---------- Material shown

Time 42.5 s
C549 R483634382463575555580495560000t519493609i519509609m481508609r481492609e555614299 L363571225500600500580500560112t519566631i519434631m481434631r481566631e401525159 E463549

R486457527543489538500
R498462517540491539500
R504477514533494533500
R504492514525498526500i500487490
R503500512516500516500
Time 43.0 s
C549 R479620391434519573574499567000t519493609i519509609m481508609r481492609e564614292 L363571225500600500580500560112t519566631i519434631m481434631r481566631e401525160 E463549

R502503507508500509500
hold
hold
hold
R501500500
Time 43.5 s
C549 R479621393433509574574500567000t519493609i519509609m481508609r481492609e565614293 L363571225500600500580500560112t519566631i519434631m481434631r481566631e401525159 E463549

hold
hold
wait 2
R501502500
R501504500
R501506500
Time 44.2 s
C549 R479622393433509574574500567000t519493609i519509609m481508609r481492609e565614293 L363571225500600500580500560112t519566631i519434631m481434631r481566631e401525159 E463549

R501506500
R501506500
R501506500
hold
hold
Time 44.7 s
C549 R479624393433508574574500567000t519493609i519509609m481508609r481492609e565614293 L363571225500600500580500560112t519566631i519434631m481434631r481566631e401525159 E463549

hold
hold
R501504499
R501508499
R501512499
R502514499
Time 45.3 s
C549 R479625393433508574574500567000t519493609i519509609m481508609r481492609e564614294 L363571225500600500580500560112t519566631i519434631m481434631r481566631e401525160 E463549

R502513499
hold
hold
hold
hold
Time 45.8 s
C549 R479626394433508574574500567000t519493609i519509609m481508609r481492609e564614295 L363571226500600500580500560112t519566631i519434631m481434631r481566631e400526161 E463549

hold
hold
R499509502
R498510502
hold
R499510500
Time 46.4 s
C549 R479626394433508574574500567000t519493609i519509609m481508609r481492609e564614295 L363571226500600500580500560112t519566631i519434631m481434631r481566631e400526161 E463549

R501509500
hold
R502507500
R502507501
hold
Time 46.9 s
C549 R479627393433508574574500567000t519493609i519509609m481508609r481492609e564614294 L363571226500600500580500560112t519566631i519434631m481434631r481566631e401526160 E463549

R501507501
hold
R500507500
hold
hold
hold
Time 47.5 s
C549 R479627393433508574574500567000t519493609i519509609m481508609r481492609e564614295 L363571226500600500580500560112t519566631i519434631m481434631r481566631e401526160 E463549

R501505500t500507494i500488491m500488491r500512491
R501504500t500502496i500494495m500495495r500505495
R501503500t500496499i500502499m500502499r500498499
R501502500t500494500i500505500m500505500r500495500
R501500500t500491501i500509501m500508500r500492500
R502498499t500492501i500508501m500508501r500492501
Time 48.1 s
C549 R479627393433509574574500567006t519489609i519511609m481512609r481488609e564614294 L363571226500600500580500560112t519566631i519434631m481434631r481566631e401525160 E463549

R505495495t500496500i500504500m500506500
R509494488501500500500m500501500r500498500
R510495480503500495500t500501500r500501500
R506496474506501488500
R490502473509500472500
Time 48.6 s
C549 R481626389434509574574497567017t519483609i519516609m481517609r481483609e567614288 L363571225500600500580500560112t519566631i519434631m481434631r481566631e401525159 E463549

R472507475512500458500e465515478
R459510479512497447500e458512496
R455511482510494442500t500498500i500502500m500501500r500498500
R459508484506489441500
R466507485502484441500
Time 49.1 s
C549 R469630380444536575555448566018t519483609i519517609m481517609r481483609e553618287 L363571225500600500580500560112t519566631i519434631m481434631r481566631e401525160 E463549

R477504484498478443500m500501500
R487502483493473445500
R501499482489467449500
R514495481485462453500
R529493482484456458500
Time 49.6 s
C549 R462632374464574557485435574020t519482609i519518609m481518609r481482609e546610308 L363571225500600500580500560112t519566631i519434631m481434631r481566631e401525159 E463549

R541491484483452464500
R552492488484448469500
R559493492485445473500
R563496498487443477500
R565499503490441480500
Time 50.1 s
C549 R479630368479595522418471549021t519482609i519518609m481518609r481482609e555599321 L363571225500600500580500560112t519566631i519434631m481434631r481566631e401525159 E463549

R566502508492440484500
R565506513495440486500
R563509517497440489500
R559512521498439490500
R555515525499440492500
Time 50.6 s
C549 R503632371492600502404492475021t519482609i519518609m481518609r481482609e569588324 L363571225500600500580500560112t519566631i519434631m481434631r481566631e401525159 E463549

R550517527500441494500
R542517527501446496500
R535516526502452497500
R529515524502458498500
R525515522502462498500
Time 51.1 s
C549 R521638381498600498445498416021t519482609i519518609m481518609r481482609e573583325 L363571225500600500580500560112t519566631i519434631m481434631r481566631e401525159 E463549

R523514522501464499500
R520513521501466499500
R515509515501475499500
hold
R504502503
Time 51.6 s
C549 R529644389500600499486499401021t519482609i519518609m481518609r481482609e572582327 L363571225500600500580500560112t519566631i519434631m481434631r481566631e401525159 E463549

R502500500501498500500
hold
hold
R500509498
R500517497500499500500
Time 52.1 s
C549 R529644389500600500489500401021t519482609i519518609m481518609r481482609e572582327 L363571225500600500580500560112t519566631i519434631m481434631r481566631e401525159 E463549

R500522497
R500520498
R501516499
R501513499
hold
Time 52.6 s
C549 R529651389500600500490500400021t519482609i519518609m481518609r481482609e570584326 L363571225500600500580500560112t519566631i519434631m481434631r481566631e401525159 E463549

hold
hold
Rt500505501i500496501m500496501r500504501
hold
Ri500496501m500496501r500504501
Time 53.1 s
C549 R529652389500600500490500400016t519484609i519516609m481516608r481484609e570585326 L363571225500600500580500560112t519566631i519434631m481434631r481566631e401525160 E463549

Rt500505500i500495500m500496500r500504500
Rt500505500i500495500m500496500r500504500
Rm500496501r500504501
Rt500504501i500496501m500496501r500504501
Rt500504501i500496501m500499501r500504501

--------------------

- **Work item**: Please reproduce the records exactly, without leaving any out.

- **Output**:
Time 42.5 s
C549 R483634382463575555580495560000t519493609i519509609m481508609r481492609e555614299 L363571225500600500580500560112t519566631i519434631m481434631r481566631e401525159 E463549

R486457527543489538500
R498462517540491539500
R504477514533494533500
R504492514525498526500i500487490
R503500512516500516500
Time 43.0 s
C549 R479620391434519573574499567000t519493609i519509609m481508609r481492609e564614292 L363571225500600500580500560112t519566631i519434631m481434631r481566631e401525160 E463549

R502503507508500509500
hold
hold
hold
R501500500
Time 43.5 s
C549 R479621393433509574574500567000t519493609i519509609m481508609r481492609e565614293 L363571225500600500580500560112t519566631i519434631m481434631r481566631e401525159 E463549

hold
hold
wait 2
R501502500
R501504500
R501506500
Time 44.2 s
C549 R479622393433509574574500567000t519493609i519509609m481508609r481492609e565614293 L363571225500600500580500560112t519566631i519434631m481434631r481566631e401525159 E463549

R501506500
R501506500
R501506500
hold
hold
Time 44.7 s
C549 R479624393433508574574500567000t519493609i519509609m481508609r481492609e565614293 L363571225500600500580500560112t519566631i519434631m481434631r481566631e401525159 E463549

hold
hold
R501504499
R501508499
R501512499
R502514499
Time 45.3 s
C549 R479625393433508574574500567000t519493609i519509609m481508609r481492609e564614294 L363571225500600500580500560112t519566631i519434631m481434631r481566631e401525160 E463549

R502513499
hold
hold
hold
hold
Time 45.8 s
C549 R479626394433508574574500567000t519493609i519509609m481508609r481492609e564614295 L363571226500600500580500560112t519566631i519434631m481434631r481566631e400526161 E463549

hold
hold
R499509502
R498510502
hold
R499510500
Time 46.4 s
C549 R479626394433508574574500567000t519493609i519509609m481508609r481492609e564614295 L363571226500600500580500560112t519566631i519434631m481434631r481566631e400526161 E463549

R501509500
hold
R502507500
R502507501
hold
Time 46.9 s
C549 R479627393433508574574500567000t519493609i519509609m481508609r481492609e564614294 L363571226500600500580500560112t519566631i519434631m481434631r481566631e401526160 E463549

R501507501
hold
R500507500
hold
hold
hold
Time 47.5 s
C549 R479627393433508574574500567000t519493609i519509609m481508609r481492609e564614295 L363571226500600500580500560112t519566631i519434631m481434631r481566631e401526160 E463549

R501505500t500507494i500488491m500488491r500512491
R501504500t500502496i500494495m500495495r500505495
R501503500t500496499i500502499m500502499r500498499
R501502500t500494500i500505500m500505500r500495500
R501500500t500491501i500509501m500508500r500492500
R502498499t500492501i500508501m500508501r500492501
Time 48.1 s
C549 R479627393433509574574500567006t519489609i519511609m481512609r481488609e564614294 L363571226500600500580500560112t519566631i519434631m481434631r481566631e401525160 E463549

R505495495t500496500i500504500m500506500
R509494488501500500500m500501500r500498500
R510495480503500495500t500501500r500501500
R506496474506501488500
R490502473509500472500
Time 48.6 s
C549 R481626389434509574574497567017t519483609i519516609m481517609r481483609e567614288 L363571225500600500580500560112t519566631i519434631m481434631r481566631e401525159 E463549

R472507475512500458500e465515478
R459510479512497447500e458512496
R455511482510494442500t500498500i500502500m500501500r500498500
R459508484506489441500
R466507485502484441500
Time 49.1 s
C549 R469630380444536575555448566018t519483609i519517609m481517609r481483609e553618287 L363571225500600500580500560112t519566631i519434631m481434631r481566631e401525160 E463549

R477504484498478443500m500501500
R487502483493473445500
R501499482489467449500
R514495481485462453500
R529493482484456458500
Time 49.6 s
C549 R462632374464574557485435574020t519482609i519518609m481518609r481482609e546610308 L363571225500600500580500560112t519566631i519434631m481434631r481566631e401525159 E463549

R541491484483452464500
R552492488484448469500
R559493492485445473500
R563496498487443477500
R565499503490441480500
Time 50.1 s
C549 R479630368479595522418471549021t519482609i519518609m481518609r481482609e555599321 L363571225500600500580500560112t519566631i519434631m481434631r481566631e401525159 E463549

R566502508492440484500
R565506513495440486500
R563509517497440489500
R559512521498439490500
R555515525499440492500
Time 50.6 s
C549 R503632371492600502404492475021t519482609i519518609m481518609r481482609e569588324 L363571225500600500580500560112t519566631i519434631m481434631r481566631e401525159 E463549

R550517527500441494500
R542517527501446496500
R535516526502452497500
R529515524502458498500
R525515522502462498500
Time 51.1 s
C549 R521638381498600498445498416021t519482609i519518609m481518609r481482609e573583325 L363571225500600500580500560112t519566631i519434631m481434631r481566631e401525159 E463549

R523514522501464499500
R520513521501466499500
R515509515501475499500
hold
R504502503
Time 51.6 s
C549 R529644389500600499486499401021t519482609i519518609m481518609r481482609e572582327 L363571225500600500580500560112t519566631i519434631m481434631r481566631e401525159 E463549

R502500500501498500500
hold
hold
R500509498
R500517497500499500500
Time 52.1 s
C549 R529644389500600500489500401021t519482609i519518609m481518609r481482609e572582327 L363571225500600500580500560112t519566631i519434631m481434631r481566631e401525159 E463549

R500522497
R500520498
R501516499
R501513499
hold
Time 52.6 s
C549 R529651389500600500490500400021t519482609i519518609m481518609r481482609e570584326 L363571225500600500580500560112t519566631i519434631m481434631r481566631e401525159 E463549

hold
hold
Rt500505501i500496501m500496501r500504501
hold
Ri500496501m500496501r500504501
Time 53.1 s
C549 R529652389500600500490500400016t519484609i519516609m481516608r481484609e570585326 L363571225500600500580500560112t519566631i519434631m481434631r481566631e401525160 E463549

Rt500505500i500495500m500496500r500504500
Rt500505500i500495500m500496500r500504500
Rm500496501r500504501
Rt500504501i500496501m500496501r500504501
Rt500504501i500496501m500499501r500504501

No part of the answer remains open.